This is the only test we have for mimics_matrixcn. It's also possible that the tests that passed would fail if run out far enough.

@ekluzek
Copy link
Collaborator Author

ekluzek commented Sep 23, 2024

Here's the note about this test when it was added.

#640 (comment)

I'm also doing some longer and different tests in ctsm5.2.028 to see the test just happened to pass since it was too short. As well as making sure the same test works without MIMCS.

@ekluzek
Copy link
Collaborator Author

ekluzek commented Sep 23, 2024

Longer tests and tests at f10 in ctsm5.2.028 seem to be fine.

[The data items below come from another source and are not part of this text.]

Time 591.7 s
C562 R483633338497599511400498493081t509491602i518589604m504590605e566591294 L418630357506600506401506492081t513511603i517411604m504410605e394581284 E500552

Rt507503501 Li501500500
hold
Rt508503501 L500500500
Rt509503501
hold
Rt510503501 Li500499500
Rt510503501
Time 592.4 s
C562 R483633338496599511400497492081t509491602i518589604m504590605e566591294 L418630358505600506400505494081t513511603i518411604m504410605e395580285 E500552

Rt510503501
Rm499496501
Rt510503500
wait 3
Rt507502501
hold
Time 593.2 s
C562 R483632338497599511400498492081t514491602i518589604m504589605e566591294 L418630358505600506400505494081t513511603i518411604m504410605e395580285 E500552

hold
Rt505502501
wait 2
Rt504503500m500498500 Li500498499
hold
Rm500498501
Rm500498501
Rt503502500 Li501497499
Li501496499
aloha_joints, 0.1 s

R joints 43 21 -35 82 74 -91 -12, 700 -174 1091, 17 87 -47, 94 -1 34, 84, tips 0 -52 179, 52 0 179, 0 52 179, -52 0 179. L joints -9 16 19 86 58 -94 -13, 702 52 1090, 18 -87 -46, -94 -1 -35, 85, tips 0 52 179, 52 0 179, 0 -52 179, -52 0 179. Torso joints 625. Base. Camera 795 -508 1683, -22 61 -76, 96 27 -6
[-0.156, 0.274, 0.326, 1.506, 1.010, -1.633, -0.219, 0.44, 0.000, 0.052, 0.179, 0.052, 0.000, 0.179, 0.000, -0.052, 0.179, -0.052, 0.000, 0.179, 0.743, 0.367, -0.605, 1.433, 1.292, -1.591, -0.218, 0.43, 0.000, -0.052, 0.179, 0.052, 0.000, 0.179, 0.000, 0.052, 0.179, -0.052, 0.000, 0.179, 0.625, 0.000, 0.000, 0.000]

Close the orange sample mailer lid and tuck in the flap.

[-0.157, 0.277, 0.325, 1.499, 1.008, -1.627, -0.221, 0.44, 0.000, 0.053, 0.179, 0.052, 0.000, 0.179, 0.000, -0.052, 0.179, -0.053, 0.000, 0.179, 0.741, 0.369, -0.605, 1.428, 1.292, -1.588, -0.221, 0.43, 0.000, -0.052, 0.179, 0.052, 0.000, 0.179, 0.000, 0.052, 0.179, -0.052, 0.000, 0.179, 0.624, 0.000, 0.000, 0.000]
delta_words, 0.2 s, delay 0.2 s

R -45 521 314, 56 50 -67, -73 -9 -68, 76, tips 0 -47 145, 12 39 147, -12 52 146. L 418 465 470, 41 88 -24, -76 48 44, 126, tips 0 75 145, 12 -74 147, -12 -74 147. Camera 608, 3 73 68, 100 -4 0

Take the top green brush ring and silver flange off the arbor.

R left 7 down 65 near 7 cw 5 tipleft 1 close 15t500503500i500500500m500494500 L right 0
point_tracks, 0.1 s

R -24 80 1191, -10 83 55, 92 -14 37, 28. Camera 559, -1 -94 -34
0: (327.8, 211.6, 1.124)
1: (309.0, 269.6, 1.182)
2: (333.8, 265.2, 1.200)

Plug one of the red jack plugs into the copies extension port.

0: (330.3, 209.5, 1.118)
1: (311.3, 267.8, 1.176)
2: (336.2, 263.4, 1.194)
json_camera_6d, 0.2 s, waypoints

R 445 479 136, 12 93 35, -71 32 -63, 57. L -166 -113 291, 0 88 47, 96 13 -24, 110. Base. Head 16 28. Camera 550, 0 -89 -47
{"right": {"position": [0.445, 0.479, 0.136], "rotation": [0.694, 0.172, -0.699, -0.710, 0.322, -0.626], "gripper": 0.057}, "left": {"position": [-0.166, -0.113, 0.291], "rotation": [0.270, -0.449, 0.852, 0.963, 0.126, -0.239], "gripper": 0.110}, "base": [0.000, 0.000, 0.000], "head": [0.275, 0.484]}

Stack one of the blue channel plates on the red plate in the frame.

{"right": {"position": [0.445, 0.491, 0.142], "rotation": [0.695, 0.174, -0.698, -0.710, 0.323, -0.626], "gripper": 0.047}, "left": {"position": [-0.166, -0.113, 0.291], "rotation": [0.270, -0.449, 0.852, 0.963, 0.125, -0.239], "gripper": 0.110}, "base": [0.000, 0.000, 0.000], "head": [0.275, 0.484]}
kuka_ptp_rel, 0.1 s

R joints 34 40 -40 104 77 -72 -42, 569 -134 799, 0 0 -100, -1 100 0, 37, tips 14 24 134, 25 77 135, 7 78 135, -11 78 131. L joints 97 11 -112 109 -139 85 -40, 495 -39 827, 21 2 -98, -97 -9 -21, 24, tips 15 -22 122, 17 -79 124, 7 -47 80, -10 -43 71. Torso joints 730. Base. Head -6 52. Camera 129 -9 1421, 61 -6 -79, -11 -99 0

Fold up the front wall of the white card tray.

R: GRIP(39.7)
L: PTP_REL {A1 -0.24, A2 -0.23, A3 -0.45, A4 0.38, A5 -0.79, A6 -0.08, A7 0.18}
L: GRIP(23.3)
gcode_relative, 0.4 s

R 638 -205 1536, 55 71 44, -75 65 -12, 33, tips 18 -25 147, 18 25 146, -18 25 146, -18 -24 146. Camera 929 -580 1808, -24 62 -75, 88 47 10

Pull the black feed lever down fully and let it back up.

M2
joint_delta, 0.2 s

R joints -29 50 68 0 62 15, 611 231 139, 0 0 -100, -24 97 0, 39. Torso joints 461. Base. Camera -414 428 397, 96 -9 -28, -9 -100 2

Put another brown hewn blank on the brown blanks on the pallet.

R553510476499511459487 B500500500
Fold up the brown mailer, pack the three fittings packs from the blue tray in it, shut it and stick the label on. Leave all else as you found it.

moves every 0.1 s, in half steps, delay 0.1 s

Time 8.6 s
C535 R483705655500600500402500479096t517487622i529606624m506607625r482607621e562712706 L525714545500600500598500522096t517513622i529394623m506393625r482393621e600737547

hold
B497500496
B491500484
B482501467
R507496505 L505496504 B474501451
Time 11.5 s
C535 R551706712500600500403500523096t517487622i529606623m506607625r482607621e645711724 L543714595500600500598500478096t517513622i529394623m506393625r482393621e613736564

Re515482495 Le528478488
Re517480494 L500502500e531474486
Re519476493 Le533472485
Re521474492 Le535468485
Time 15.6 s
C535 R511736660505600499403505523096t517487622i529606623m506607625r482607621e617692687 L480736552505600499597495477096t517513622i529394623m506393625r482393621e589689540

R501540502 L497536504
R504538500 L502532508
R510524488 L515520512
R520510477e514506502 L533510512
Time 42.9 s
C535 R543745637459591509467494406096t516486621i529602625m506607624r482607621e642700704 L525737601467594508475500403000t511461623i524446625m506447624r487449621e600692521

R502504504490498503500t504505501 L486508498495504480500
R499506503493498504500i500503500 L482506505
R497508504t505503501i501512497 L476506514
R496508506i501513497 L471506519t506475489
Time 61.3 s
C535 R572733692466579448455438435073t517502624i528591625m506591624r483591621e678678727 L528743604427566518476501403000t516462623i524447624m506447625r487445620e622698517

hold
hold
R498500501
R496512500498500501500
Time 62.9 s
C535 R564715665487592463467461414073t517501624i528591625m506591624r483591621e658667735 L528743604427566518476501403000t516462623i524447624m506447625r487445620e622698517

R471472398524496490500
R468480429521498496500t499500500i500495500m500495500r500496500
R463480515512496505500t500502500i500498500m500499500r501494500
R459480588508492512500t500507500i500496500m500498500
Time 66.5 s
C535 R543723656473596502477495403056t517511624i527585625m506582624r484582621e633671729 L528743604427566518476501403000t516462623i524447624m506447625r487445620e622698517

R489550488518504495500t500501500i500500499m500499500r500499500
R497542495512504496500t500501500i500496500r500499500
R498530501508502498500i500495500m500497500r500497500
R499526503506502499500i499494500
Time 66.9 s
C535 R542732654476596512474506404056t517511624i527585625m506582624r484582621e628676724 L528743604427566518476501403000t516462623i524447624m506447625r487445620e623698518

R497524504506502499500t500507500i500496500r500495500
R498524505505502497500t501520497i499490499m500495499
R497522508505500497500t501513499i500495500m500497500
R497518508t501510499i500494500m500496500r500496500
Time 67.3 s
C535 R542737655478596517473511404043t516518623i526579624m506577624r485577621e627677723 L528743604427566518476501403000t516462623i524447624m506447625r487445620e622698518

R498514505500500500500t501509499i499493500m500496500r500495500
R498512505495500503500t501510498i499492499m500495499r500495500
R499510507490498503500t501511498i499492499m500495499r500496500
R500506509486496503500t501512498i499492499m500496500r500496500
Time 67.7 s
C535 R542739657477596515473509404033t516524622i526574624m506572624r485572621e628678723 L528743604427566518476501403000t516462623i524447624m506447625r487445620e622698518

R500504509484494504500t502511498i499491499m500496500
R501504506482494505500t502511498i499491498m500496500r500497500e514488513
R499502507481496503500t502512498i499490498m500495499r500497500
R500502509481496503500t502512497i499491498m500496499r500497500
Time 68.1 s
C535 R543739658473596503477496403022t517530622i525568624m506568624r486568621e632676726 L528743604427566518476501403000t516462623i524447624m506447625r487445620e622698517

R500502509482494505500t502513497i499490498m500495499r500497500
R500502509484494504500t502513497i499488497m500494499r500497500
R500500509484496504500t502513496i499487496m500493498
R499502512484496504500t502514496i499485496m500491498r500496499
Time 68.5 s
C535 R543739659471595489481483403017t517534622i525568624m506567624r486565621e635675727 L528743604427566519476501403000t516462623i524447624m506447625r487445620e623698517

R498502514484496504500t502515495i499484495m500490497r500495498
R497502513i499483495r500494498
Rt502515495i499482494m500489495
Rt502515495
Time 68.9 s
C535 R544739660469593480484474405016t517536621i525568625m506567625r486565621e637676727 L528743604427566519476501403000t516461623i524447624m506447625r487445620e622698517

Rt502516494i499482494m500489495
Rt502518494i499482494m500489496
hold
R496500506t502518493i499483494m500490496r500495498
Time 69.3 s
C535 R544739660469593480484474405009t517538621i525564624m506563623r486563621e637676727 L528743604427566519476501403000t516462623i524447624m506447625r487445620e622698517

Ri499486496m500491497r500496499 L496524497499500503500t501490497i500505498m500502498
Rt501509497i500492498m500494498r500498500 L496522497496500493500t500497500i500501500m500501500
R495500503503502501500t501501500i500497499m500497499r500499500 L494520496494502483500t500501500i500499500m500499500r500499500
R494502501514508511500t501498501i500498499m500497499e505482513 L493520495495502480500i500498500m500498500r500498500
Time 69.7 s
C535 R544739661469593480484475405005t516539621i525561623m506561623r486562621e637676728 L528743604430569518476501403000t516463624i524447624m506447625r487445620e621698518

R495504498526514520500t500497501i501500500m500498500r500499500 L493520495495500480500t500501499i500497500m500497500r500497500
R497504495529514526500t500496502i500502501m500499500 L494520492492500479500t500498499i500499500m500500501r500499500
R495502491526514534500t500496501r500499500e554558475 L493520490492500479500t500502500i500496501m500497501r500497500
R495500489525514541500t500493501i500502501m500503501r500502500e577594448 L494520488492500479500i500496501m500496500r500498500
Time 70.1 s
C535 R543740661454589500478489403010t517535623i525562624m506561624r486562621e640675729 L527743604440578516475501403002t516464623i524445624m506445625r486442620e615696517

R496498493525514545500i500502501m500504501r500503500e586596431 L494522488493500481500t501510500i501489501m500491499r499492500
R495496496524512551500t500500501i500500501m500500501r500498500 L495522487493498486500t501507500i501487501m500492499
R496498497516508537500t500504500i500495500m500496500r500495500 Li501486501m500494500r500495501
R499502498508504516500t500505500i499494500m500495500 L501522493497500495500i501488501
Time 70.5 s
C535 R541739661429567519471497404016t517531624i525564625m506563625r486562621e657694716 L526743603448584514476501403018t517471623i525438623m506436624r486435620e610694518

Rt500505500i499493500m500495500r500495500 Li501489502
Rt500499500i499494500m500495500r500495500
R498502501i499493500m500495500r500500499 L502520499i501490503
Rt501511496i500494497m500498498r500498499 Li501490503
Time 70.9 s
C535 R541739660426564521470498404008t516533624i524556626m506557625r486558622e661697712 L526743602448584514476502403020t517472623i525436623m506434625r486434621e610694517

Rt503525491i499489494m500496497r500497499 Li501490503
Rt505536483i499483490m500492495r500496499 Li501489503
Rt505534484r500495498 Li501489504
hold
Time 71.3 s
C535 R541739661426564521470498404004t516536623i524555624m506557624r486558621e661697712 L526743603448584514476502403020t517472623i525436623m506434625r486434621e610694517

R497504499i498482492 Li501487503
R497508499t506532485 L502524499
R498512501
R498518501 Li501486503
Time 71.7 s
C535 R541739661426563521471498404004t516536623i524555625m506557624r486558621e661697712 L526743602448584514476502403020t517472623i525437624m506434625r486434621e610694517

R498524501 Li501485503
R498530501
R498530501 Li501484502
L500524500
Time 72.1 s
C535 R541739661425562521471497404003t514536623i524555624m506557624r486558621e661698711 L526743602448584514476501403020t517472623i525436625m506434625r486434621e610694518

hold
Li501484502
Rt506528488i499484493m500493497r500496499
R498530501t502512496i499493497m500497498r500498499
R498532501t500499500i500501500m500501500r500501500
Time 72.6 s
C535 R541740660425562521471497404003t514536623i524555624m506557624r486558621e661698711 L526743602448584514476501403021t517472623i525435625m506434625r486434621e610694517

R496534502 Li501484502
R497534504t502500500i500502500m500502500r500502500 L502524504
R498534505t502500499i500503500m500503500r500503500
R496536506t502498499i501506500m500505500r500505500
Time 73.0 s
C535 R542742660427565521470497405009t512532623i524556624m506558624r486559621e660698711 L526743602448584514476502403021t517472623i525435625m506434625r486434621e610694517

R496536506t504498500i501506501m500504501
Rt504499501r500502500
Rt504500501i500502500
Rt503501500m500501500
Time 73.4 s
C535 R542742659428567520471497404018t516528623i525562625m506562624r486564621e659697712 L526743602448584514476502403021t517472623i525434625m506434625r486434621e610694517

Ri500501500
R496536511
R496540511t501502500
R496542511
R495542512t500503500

SMS_D.1x1_brazil.I1850Clm60BgcCrop.derecho_intel.clm-mimics_matrixcn
SMS_D.f10_f10_mg37.I1850Clm60BgcCrop.derecho_intel.clm-mimics_matrixcn
SMS_D_Lm1.1x1_brazil.I1850Clm60BgcCrop.derecho_gnu.clm-mimics_matrixcn
SMS_Ly2.1x1_brazil.I1850Clm60BgcCrop.derecho_gnu.clm-mimics_matrixcn

So maybe there is something specific about this with ctsm5.3.0 datasets.

We'll mark this as an expected fail for now though.

@ekluzek
Copy link
Collaborator Author

ekluzek commented Sep 24, 2024

The other test that fails in the same way is:

SMS_Ld10_D_Mmpi-serial.CLM_USRDAT.I1PtClm60Bgc.derecho_gnu.clm-default--clm-NEON-HARV--clm-matrixcnOn

@slevis-lmwg
Copy link
Contributor

...and SMS_Ld10_D_Mmpi-serial.CLM_USRDAT.I1PtClm60Bgc.izumi_nag.clm-default--clm-NEON-HARV--clm-matrixcnOn

@ekluzek ekluzek changed the title Limitation: MIMICS with above ground CN matrix New CN matrix fails with single point sites with the new ctsm5.3 datasets. Sep 25, 2024
@ekluzek ekluzek added next this should get some attention in the next week or two. Normally each Thursday SE meeting. and removed priority: low Background task that doesn't need to be done right away. labels Sep 25, 2024
@slevis-lmwg
Copy link
Contributor

slevis-lmwg commented Sep 25, 2024

My gut feeling is that these tests need new finidat files, based on past experiences where CNmatrix has crashed with one finidat and not with another (#2592).

E.g. the nearest neighbor from the finidat may not contain the right pft combinations needed for these single-point simulations.

@slevis-lmwg
Copy link
Contributor

slevis-lmwg commented Sep 26, 2024

In one of the failing tests, I changed finidat from
ctsm52026_f09_pSASU.clm2.r.0421-01-01-00000.nc
to
clmi.f19_interp_from.I1850Clm50BgcCrop-ciso.1366-01-01.0.9x1.25_gx1v7_simyr1850_c240223.nc
and the test failed in a different timestep.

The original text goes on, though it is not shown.